Hi. I just spent a while fighting with imp.find_module because I was
trying to pass the path as a string, rather than a string embedded in a
list:
result = find_module('mod', '/path')
rather than
result = find_module('mod', ['/path'])
The issue is compounded by an incredibly unhelpful error message:
ImportError: No frozen submodule named /path.mod
Now the documentation *does* say that path should be a list, if you read
it carefully, so perhaps it was just my reading comprehension. But doing
a google search I found a discussion from 2006 along the same lines:
http://www.techlists.org/archives/programming/pythonlist/2006-01/msg01445.shtml
So I thought it might be good to clarify that a string will not work.
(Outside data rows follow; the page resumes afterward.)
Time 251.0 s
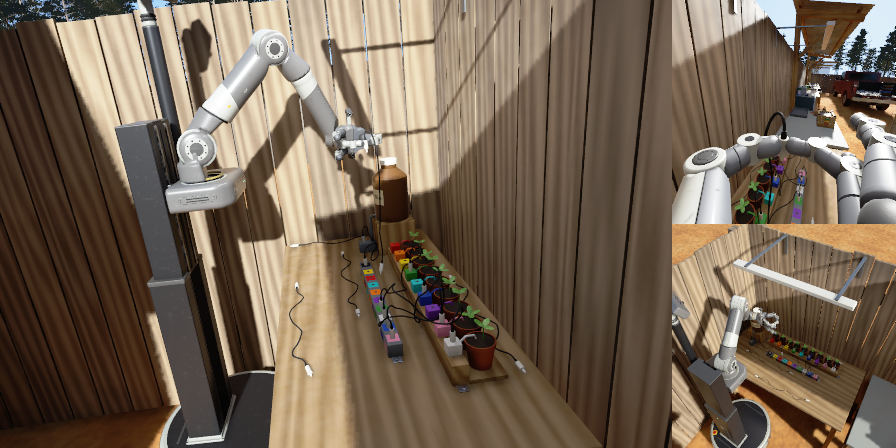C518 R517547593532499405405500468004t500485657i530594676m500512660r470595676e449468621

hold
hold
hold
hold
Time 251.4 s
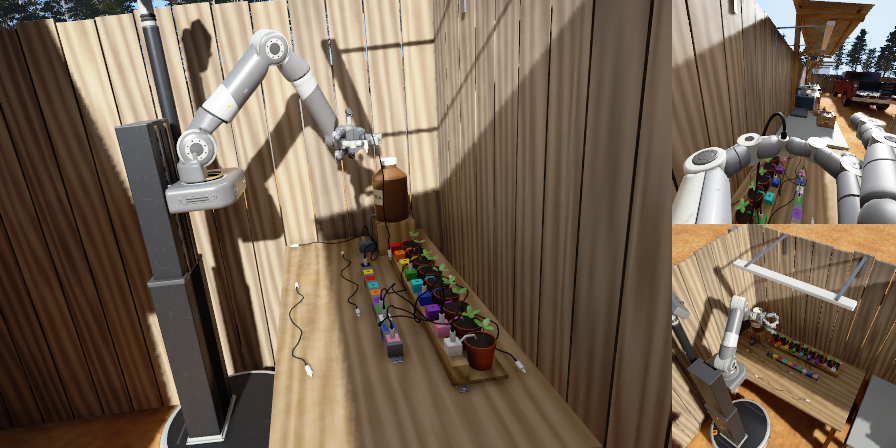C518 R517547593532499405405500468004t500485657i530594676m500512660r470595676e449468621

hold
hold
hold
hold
Perhaps the wording could be changed to something like this:
Try to find the module *name* on the search path *path*. The
*path* argument is a list of directory names. Each directory is
searched for files with any of the suffixes returned
by :func:`get_suffixes` above. Invalid names in the list are
silently ignored (but all list items must be strings). If
*path* is omitted or ``None``, the list of directory names
given by ``sys.path`` is searched, but first it searches a few
special places: it tries to find a built-in module with the
given name (:const:`C_BUILTIN`), then a frozen
module (:const:`PY_FROZEN`), and on some systems some other
places are looked in as well (on Windows, it looks in the
registry which may point to a specific file).
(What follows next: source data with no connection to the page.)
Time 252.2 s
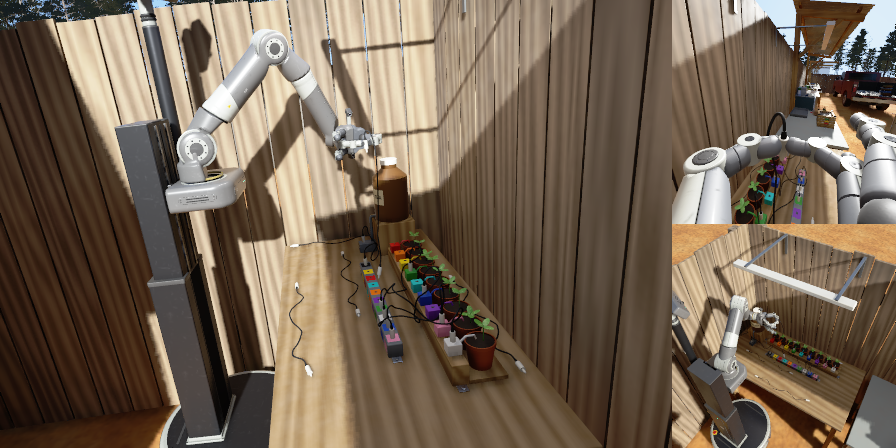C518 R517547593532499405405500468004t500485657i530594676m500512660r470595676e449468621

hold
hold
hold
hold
I think what is confusing is the conditional about the type of 'path',
The possibilities are 'list' or 'not present' (or None) but when I read
it I think I saw the 'not present' option as being implicit, and the
conditional implying that it could be a string or a list of strings.
From the discussion above it seems like the other person had the same
trouble, so removing the conditional should be enough to make it clear
that path *must* be a list if it exists.